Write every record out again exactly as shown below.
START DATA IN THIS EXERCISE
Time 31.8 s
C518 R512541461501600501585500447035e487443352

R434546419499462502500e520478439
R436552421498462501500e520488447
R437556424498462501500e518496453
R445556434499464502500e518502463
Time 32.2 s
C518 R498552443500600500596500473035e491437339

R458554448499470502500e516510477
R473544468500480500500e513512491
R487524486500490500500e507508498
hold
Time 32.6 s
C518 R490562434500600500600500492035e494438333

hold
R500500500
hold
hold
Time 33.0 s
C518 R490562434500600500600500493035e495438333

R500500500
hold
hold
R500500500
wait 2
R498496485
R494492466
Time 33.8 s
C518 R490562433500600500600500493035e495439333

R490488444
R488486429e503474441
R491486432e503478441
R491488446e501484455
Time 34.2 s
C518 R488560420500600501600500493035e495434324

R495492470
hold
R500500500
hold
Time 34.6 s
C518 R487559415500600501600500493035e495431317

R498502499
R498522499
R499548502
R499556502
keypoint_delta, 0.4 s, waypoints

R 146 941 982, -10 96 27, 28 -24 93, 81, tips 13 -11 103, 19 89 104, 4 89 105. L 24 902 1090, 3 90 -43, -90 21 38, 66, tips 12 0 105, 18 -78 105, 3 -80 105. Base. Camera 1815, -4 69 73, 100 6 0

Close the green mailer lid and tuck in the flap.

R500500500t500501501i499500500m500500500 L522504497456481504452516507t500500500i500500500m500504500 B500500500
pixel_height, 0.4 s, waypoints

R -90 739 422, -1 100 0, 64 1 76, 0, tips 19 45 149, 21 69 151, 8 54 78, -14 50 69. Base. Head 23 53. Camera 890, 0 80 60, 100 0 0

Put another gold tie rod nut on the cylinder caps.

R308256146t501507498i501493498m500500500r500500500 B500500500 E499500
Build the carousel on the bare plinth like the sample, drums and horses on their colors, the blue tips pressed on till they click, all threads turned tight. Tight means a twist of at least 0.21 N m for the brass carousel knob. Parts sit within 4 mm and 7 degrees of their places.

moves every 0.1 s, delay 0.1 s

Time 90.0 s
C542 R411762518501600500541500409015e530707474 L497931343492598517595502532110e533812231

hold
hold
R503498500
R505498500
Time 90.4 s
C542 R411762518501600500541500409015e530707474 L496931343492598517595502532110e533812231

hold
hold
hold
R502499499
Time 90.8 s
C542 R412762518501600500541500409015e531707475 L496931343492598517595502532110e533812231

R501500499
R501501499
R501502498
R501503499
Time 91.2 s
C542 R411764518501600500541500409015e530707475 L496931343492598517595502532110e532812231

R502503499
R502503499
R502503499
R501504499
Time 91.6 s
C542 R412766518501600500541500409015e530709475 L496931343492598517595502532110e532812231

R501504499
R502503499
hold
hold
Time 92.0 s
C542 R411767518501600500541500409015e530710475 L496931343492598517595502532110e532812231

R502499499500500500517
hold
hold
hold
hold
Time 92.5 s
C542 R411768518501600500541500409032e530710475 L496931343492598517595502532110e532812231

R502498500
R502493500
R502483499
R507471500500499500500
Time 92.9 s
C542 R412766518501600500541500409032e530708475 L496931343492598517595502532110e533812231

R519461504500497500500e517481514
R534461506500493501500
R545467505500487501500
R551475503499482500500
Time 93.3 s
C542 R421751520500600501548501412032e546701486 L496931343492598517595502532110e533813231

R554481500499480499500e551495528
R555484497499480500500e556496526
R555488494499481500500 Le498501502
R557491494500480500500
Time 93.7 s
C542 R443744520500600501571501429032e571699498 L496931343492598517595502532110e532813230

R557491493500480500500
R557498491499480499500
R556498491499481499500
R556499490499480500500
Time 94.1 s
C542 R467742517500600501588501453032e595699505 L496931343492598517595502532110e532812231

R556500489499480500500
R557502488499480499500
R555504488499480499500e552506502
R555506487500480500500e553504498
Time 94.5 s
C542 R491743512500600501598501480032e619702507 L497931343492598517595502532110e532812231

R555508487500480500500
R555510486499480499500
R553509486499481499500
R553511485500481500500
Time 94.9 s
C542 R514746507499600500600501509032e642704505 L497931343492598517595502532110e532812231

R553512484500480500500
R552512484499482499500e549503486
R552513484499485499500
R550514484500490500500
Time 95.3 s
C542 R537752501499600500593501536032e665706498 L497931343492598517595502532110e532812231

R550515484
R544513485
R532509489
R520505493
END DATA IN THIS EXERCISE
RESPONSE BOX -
Time 31.8 s
C518 R512541461501600501585500447035e487443352

R434546419499462502500e520478439
R436552421498462501500e520488447
R437556424498462501500e518496453
R445556434499464502500e518502463
Time 32.2 s
C518 R498552443500600500596500473035e491437339

R458554448499470502500e516510477
R473544468500480500500e513512491
R487524486500490500500e507508498
hold
Time 32.6 s
C518 R490562434500600500600500492035e494438333

hold
R500500500
hold
hold
Time 33.0 s
C518 R490562434500600500600500493035e495438333

R500500500
hold
hold
R500500500
wait 2
R498496485
R494492466
Time 33.8 s
C518 R490562433500600500600500493035e495439333

R490488444
R488486429e503474441
R491486432e503478441
R491488446e501484455
Time 34.2 s
C518 R488560420500600501600500493035e495434324

R495492470
hold
R500500500
hold
Time 34.6 s
C518 R487559415500600501600500493035e495431317

R498502499
R498522499
R499548502
R499556502
keypoint_delta, 0.4 s, waypoints

R 146 941 982, -10 96 27, 28 -24 93, 81, tips 13 -11 103, 19 89 104, 4 89 105. L 24 902 1090, 3 90 -43, -90 21 38, 66, tips 12 0 105, 18 -78 105, 3 -80 105. Base. Camera 1815, -4 69 73, 100 6 0

Close the green mailer lid and tuck in the flap.

R500500500t500501501i499500500m500500500 L522504497456481504452516507t500500500i500500500m500504500 B500500500
pixel_height, 0.4 s, waypoints

R -90 739 422, -1 100 0, 64 1 76, 0, tips 19 45 149, 21 69 151, 8 54 78, -14 50 69. Base. Head 23 53. Camera 890, 0 80 60, 100 0 0

Put another gold tie rod nut on the cylinder caps.

R308256146t501507498i501493498m500500500r500500500 B500500500 E499500
Build the carousel on the bare plinth like the sample, drums and horses on their colors, the blue tips pressed on till they click, all threads turned tight. Tight means a twist of at least 0.21 N m for the brass carousel knob. Parts sit within 4 mm and 7 degrees of their places.

moves every 0.1 s, delay 0.1 s

Time 90.0 s
C542 R411762518501600500541500409015e530707474 L497931343492598517595502532110e533812231

hold
hold
R503498500
R505498500
Time 90.4 s
C542 R411762518501600500541500409015e530707474 L496931343492598517595502532110e533812231

hold
hold
hold
R502499499
Time 90.8 s
C542 R412762518501600500541500409015e531707475 L496931343492598517595502532110e533812231

R501500499
R501501499
R501502498
R501503499
Time 91.2 s
C542 R411764518501600500541500409015e530707475 L496931343492598517595502532110e532812231

R502503499
R502503499
R502503499
R501504499
Time 91.6 s
C542 R412766518501600500541500409015e530709475 L496931343492598517595502532110e532812231

R501504499
R502503499
hold
hold
Time 92.0 s
C542 R411767518501600500541500409015e530710475 L496931343492598517595502532110e532812231

R502499499500500500517
hold
hold
hold
hold
Time 92.5 s
C542 R411768518501600500541500409032e530710475 L496931343492598517595502532110e532812231

R502498500
R502493500
R502483499
R507471500500499500500
Time 92.9 s
C542 R412766518501600500541500409032e530708475 L496931343492598517595502532110e533812231

R519461504500497500500e517481514
R534461506500493501500
R545467505500487501500
R551475503499482500500
Time 93.3 s
C542 R421751520500600501548501412032e546701486 L496931343492598517595502532110e533813231

R554481500499480499500e551495528
R555484497499480500500e556496526
R555488494499481500500 Le498501502
R557491494500480500500
Time 93.7 s
C542 R443744520500600501571501429032e571699498 L496931343492598517595502532110e532813230

R557491493500480500500
R557498491499480499500
R556498491499481499500
R556499490499480500500
Time 94.1 s
C542 R467742517500600501588501453032e595699505 L496931343492598517595502532110e532812231

R556500489499480500500
R557502488499480499500
R555504488499480499500e552506502
R555506487500480500500e553504498
Time 94.5 s
C542 R491743512500600501598501480032e619702507 L497931343492598517595502532110e532812231

R555508487500480500500
R555510486499480499500
R553509486499481499500
R553511485500481500500
Time 94.9 s
C542 R514746507499600500600501509032e642704505 L497931343492598517595502532110e532812231

R553512484500480500500
R552512484499482499500e549503486
R552513484499485499500
R550514484500490500500
Time 95.3 s
C542 R537752501499600500593501536032e665706498 L497931343492598517595502532110e532812231

R550515484
R544513485
R532509489
R520505493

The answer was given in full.